After the honeymoon ended, the other side filed for arbitration in Minnesota per the terms of the contract.  Initially, the claim was for $130,000.  In September, 2014, the first depositions were taken in Florida.  The parties also had an unsuccessful settlement meeting.  As an aside, the other side traveled to the Florida meeting and depositions in their $3,000,000 jet.  Later that month, things got more interesting.  The other side paid a $40,000 filing fee with the American Arbitration Association and amended their claim to seek $209,000,000 in damages. The new claim sought damages for lost profits on a nationwide basis over 10 years. The reaction to the new enormous claim was mixed.  On one hand, the claim seemed absurd and overreaching.  How could a rational arbitrator award $209,000,000?   On the other hand, if the arbitrator agreed with the claim – or even a small percentage of the claim – or even the methodology of the claim, then the life’s work of the client would be lost.  To add to the risks, there is almost no right of appeal from an adverse arbitration ruling.

The case went to trial in a Minneapolis conference room at the American Arbitration Association.  The arbitrator heard from 15 witnesses and received almost 400 exhibits in evidence.   At the end of the trial, the arbitrator took the matter under advisement and indicated he would email his ruling to the parties within 30 days.  In the ruling, the arbitrator evidenced a superficial understanding of the facts, but he got the main point exactly right.   The arbitrator found no breach of the contract and that our client was no longer bound by the 10-year term of the contract.
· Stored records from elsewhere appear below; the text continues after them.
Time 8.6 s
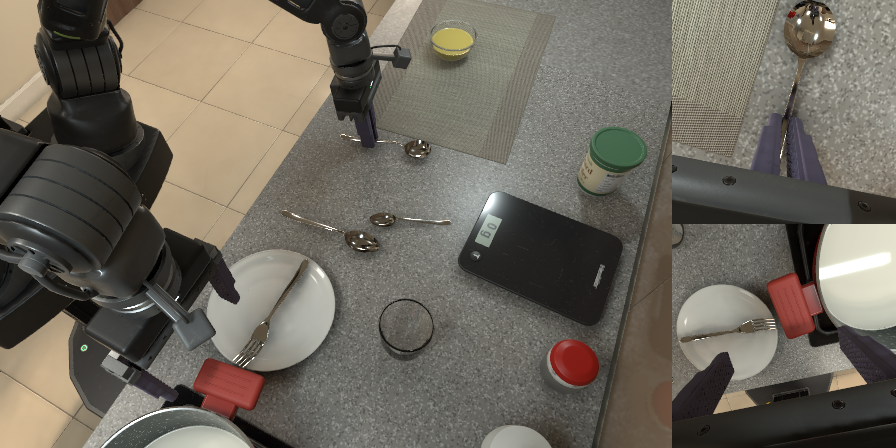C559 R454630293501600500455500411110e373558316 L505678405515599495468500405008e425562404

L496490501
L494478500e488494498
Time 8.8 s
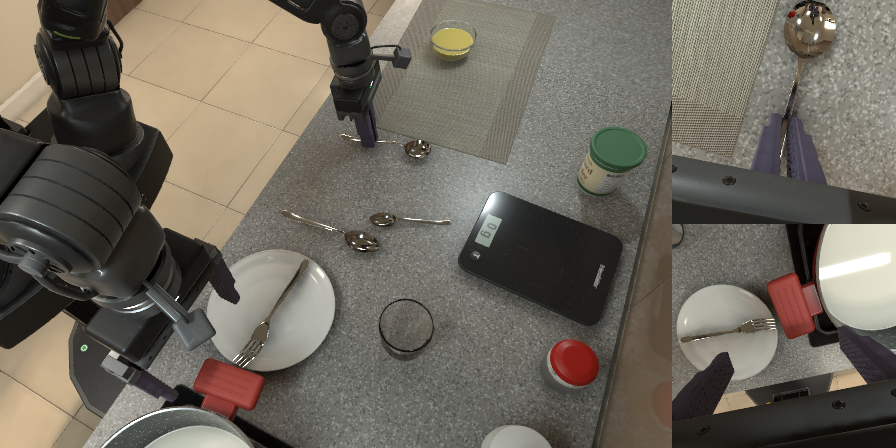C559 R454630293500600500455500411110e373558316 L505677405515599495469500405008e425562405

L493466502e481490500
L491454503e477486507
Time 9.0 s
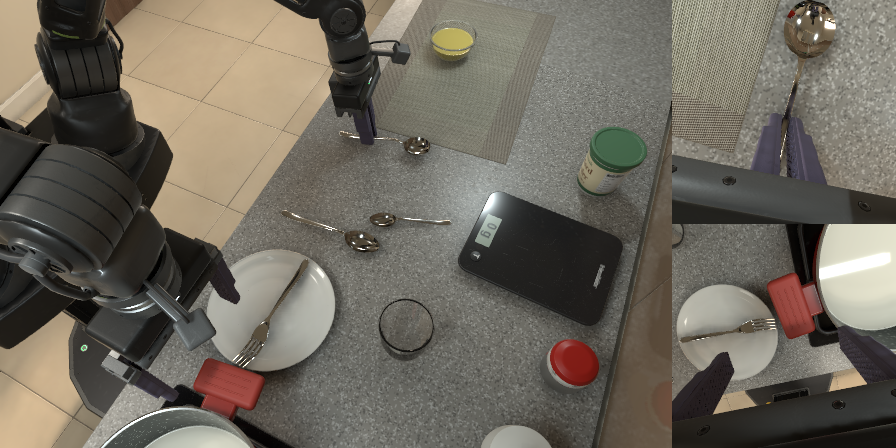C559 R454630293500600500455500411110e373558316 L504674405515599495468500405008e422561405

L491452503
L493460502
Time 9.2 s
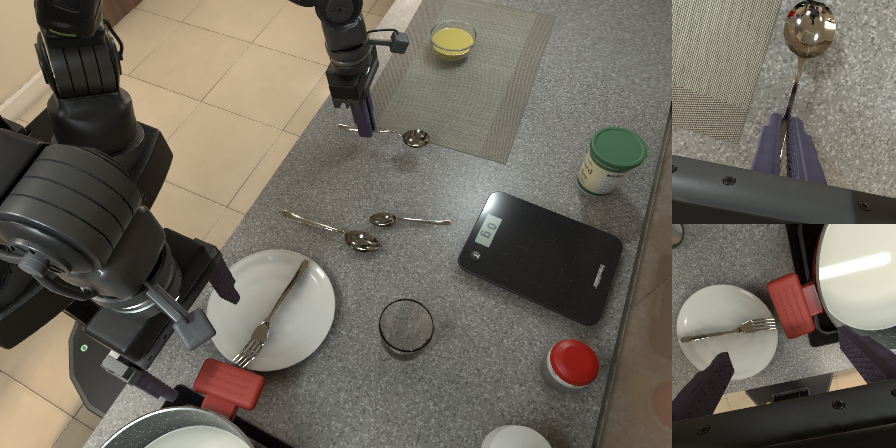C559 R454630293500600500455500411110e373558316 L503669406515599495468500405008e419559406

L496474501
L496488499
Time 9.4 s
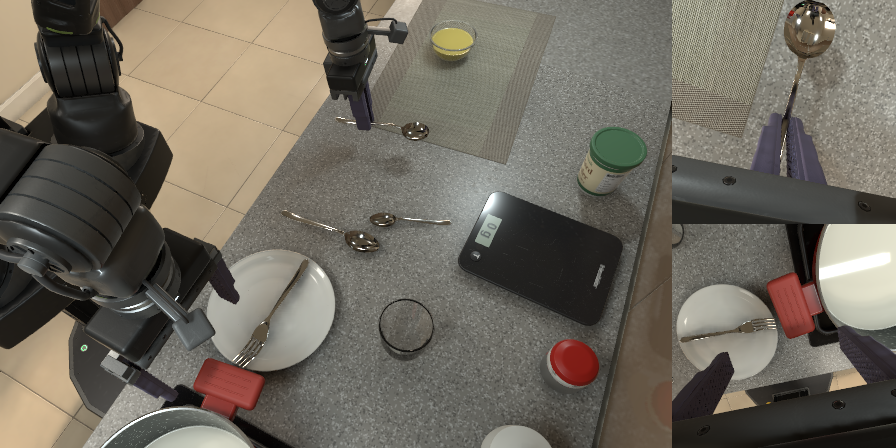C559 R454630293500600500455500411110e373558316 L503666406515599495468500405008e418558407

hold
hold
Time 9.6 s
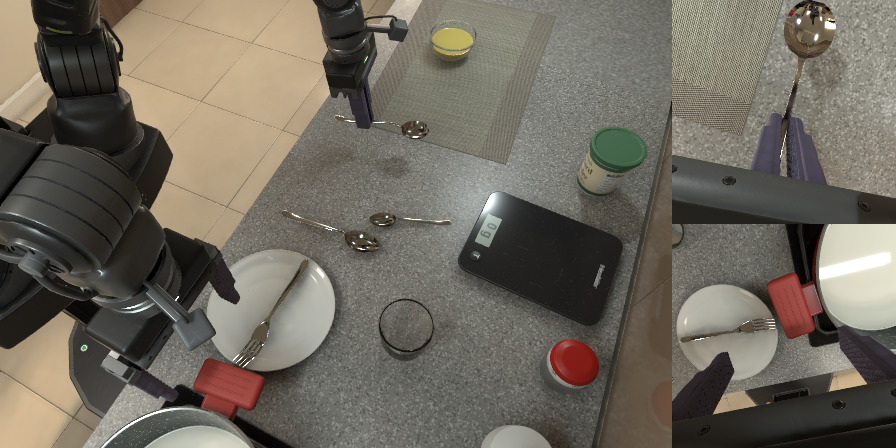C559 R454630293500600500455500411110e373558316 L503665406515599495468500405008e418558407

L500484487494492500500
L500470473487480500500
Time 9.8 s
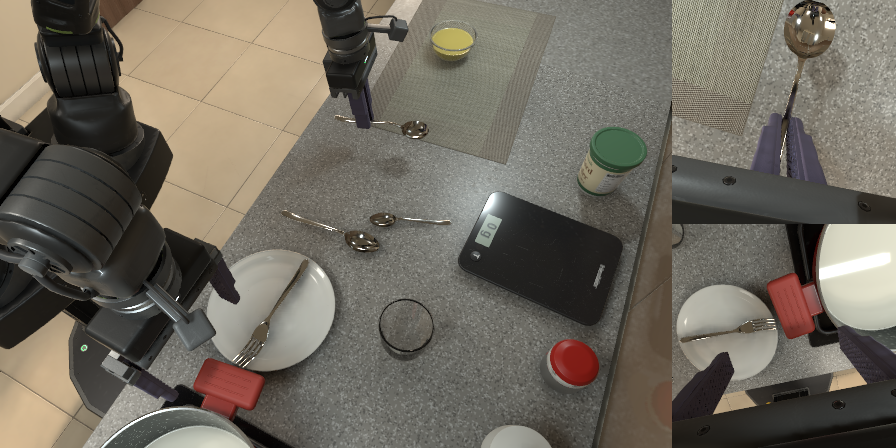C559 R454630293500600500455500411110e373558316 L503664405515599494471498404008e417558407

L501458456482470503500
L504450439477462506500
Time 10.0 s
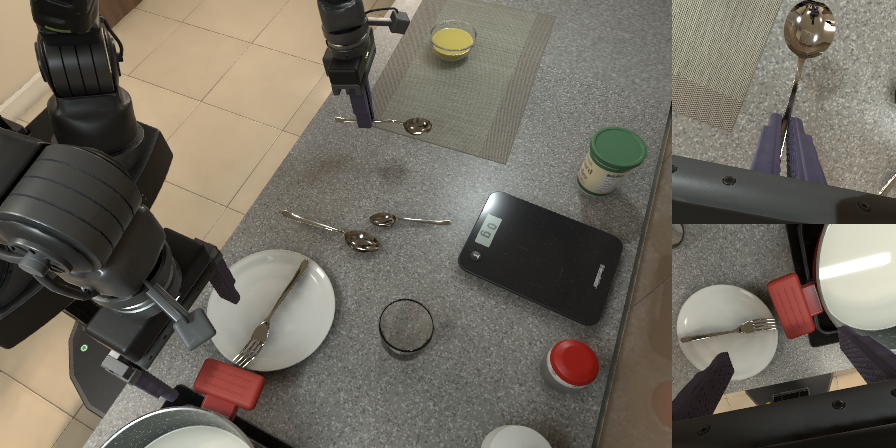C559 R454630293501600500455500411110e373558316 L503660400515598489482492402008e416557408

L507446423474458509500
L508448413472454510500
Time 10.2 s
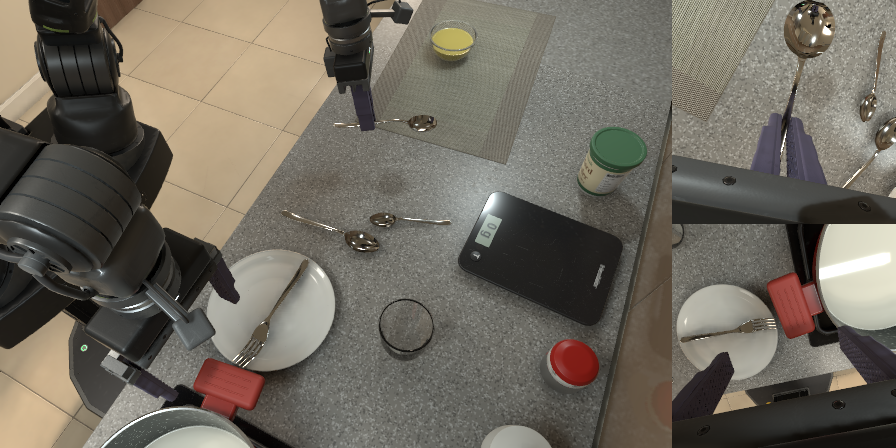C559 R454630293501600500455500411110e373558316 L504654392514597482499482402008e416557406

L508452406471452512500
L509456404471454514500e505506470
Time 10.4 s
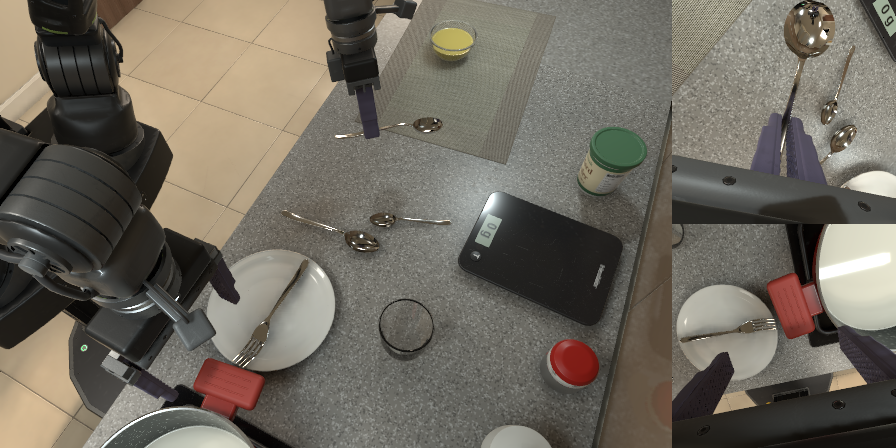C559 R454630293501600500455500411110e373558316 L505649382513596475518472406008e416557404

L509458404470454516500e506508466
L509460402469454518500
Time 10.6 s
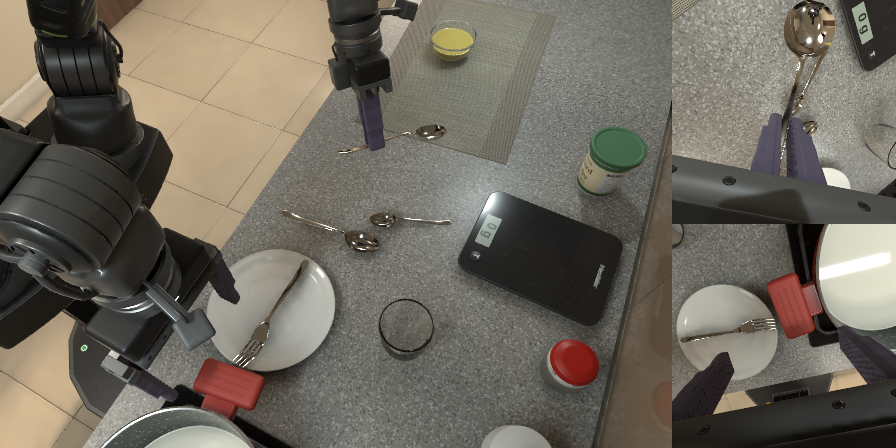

The moral of the story is in two parts.  First, a contract signed without legal review may place you at significant risk.  Sometimes the risks are concealed by legal jargon and sometimes they are so obvious they are overlooked.  Second, arbitration is risky.  There is almost no ability to “fix” an adverse arbitration decision.  You should only give up your right to a trial by Judge/Jury with a complete understanding of the consequences.